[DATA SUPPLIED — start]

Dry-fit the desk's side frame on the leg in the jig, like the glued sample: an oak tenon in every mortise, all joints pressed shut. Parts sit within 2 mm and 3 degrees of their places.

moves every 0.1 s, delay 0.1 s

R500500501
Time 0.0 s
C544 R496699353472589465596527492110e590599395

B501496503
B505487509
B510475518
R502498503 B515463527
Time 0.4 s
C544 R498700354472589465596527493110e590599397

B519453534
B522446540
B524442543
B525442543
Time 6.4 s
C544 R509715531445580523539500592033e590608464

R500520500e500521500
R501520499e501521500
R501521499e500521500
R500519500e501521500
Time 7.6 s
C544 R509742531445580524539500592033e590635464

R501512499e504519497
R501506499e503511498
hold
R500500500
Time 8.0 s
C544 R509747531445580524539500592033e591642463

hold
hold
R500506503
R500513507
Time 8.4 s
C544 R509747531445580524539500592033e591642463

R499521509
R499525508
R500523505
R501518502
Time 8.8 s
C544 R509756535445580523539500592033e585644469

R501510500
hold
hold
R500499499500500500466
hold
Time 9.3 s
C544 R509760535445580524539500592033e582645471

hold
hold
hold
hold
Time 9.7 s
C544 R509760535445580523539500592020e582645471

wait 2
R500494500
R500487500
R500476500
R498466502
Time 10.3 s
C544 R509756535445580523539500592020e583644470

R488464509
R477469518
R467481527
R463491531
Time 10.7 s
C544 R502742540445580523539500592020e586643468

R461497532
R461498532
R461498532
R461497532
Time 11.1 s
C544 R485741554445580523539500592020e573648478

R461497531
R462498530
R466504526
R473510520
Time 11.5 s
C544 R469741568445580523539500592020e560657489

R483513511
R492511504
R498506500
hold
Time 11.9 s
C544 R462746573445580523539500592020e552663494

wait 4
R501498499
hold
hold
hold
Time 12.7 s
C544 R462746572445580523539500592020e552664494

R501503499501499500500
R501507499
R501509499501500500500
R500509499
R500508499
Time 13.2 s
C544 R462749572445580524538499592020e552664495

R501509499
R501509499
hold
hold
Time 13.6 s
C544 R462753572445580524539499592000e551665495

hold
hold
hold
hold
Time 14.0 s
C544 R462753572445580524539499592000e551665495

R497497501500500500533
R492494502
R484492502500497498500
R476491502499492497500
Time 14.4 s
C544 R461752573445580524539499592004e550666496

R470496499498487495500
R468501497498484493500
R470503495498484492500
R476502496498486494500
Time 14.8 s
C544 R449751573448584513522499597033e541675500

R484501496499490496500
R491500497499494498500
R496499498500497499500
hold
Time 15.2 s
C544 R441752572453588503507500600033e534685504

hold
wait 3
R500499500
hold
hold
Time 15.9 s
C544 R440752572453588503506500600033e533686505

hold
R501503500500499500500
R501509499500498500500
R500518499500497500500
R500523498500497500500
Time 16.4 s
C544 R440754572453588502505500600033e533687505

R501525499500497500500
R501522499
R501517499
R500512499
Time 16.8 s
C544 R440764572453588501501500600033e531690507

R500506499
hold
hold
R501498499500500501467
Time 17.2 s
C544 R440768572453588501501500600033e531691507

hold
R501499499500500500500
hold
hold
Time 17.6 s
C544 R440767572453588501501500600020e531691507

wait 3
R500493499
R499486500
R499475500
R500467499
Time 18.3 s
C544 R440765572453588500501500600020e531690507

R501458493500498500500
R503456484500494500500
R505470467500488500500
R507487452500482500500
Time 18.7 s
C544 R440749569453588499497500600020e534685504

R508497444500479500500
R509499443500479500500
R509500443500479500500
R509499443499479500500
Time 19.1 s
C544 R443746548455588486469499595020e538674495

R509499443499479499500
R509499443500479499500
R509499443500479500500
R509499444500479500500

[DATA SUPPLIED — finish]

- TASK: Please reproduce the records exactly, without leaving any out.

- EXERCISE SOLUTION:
Dry-fit the desk's side frame on the leg in the jig, like the glued sample: an oak tenon in every mortise, all joints pressed shut. Parts sit within 2 mm and 3 degrees of their places.

moves every 0.1 s, delay 0.1 s

R500500501
Time 0.0 s
C544 R496699353472589465596527492110e590599395

B501496503
B505487509
B510475518
R502498503 B515463527
Time 0.4 s
C544 R498700354472589465596527493110e590599397

B519453534
B522446540
B524442543
B525442543
Time 6.4 s
C544 R509715531445580523539500592033e590608464

R500520500e500521500
R501520499e501521500
R501521499e500521500
R500519500e501521500
Time 7.6 s
C544 R509742531445580524539500592033e590635464

R501512499e504519497
R501506499e503511498
hold
R500500500
Time 8.0 s
C544 R509747531445580524539500592033e591642463

hold
hold
R500506503
R500513507
Time 8.4 s
C544 R509747531445580524539500592033e591642463

R499521509
R499525508
R500523505
R501518502
Time 8.8 s
C544 R509756535445580523539500592033e585644469

R501510500
hold
hold
R500499499500500500466
hold
Time 9.3 s
C544 R509760535445580524539500592033e582645471

hold
hold
hold
hold
Time 9.7 s
C544 R509760535445580523539500592020e582645471

wait 2
R500494500
R500487500
R500476500
R498466502
Time 10.3 s
C544 R509756535445580523539500592020e583644470

R488464509
R477469518
R467481527
R463491531
Time 10.7 s
C544 R502742540445580523539500592020e586643468

R461497532
R461498532
R461498532
R461497532
Time 11.1 s
C544 R485741554445580523539500592020e573648478

R461497531
R462498530
R466504526
R473510520
Time 11.5 s
C544 R469741568445580523539500592020e560657489

R483513511
R492511504
R498506500
hold
Time 11.9 s
C544 R462746573445580523539500592020e552663494

wait 4
R501498499
hold
hold
hold
Time 12.7 s
C544 R462746572445580523539500592020e552664494

R501503499501499500500
R501507499
R501509499501500500500
R500509499
R500508499
Time 13.2 s
C544 R462749572445580524538499592020e552664495

R501509499
R501509499
hold
hold
Time 13.6 s
C544 R462753572445580524539499592000e551665495

hold
hold
hold
hold
Time 14.0 s
C544 R462753572445580524539499592000e551665495

R497497501500500500533
R492494502
R484492502500497498500
R476491502499492497500
Time 14.4 s
C544 R461752573445580524539499592004e550666496

R470496499498487495500
R468501497498484493500
R470503495498484492500
R476502496498486494500
Time 14.8 s
C544 R449751573448584513522499597033e541675500

R484501496499490496500
R491500497499494498500
R496499498500497499500
hold
Time 15.2 s
C544 R441752572453588503507500600033e534685504

hold
wait 3
R500499500
hold
hold
Time 15.9 s
C544 R440752572453588503506500600033e533686505

hold
R501503500500499500500
R501509499500498500500
R500518499500497500500
R500523498500497500500
Time 16.4 s
C544 R440754572453588502505500600033e533687505

R501525499500497500500
R501522499
R501517499
R500512499
Time 16.8 s
C544 R440764572453588501501500600033e531690507

R500506499
hold
hold
R501498499500500501467
Time 17.2 s
C544 R440768572453588501501500600033e531691507

hold
R501499499500500500500
hold
hold
Time 17.6 s
C544 R440767572453588501501500600020e531691507

wait 3
R500493499
R499486500
R499475500
R500467499
Time 18.3 s
C544 R440765572453588500501500600020e531690507

R501458493500498500500
R503456484500494500500
R505470467500488500500
R507487452500482500500
Time 18.7 s
C544 R440749569453588499497500600020e534685504

R508497444500479500500
R509499443500479500500
R509500443500479500500
R509499443499479500500
Time 19.1 s
C544 R443746548455588486469499595020e538674495

R509499443499479499500
R509499443500479499500
R509499443500479500500
R509499444500479500500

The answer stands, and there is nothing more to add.